Budaya hukum adalah sebuah sikap, cara pandang, pemahaman, juga respons manusia terhadap hukum yang hidup dan bekerja pada sebuah budaya manusia.
Setiap kelompok sosial memiliki budaya hukumnya sendiri, karena setiap budaya menampilkan sebuah norma yang disepakati secara berbeda.
Hukum yang berisi perintah dan larangan tidak sekedar ditampilkan melalui kata dan kalimat, tetapi juga melalui beragam simbol sesuai dengan masing kebudayaan.
Manusia menggunakan hukum sebagai sebuah sarana untuk mempertahankan budayanya. Norma hingga sanksi dikonstruksi untuk mengingatkan manusia bahwa budaya yang ada harus dipertahankan. Punahnya sebuah budaya tentu juga berarti punahnya manusia.
Setiap manusia dituntut untuk memahami setiap pesan dan simbol norma yang ingin disampaikan.
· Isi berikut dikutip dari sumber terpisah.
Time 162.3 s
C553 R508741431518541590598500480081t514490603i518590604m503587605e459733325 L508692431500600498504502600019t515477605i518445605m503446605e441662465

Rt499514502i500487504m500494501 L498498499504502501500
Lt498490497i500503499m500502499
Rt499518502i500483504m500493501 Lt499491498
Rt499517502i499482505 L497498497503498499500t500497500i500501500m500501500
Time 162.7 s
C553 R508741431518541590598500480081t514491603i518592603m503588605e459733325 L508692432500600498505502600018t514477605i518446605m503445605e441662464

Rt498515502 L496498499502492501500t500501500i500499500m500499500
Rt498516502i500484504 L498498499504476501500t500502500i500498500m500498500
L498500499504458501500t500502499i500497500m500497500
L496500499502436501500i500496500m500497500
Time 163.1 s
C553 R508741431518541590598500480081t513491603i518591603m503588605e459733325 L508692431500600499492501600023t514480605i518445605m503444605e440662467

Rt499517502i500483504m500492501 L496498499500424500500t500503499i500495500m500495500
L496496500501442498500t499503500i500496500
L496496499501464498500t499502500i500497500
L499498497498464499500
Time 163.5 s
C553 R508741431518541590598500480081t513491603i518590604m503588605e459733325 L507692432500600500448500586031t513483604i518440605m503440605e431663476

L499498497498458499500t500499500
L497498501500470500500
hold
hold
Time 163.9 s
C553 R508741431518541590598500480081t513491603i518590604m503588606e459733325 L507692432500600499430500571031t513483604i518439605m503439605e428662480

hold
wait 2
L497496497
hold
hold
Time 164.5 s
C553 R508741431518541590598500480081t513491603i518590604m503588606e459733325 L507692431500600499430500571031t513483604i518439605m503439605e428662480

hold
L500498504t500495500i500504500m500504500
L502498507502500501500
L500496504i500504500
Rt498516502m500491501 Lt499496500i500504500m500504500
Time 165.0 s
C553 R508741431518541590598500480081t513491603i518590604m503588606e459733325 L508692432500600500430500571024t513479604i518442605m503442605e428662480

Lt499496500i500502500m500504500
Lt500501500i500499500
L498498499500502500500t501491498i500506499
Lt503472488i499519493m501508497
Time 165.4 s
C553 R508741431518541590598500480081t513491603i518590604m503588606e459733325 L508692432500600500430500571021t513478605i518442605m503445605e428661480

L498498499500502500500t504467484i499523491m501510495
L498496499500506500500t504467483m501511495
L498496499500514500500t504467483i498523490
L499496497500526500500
Setiap perilaku manusia yang muncul akan bersinggungan dengan norma yang disepakati.
Kemampuan setiap subjek manusia untuk memahami norma (literasi norma) menjadi penting guna mempertahankan budayanya.
Kegagalan manusia untuk memahami norma menjadi ancaman akan munculnya pelanggaran atas norma yang telah disepakati.
Pemahaman manusia timur atas literasi hukum tentunya tidak sama dengan pemahaman manusia barat/Eropa atas pembacaan hukum.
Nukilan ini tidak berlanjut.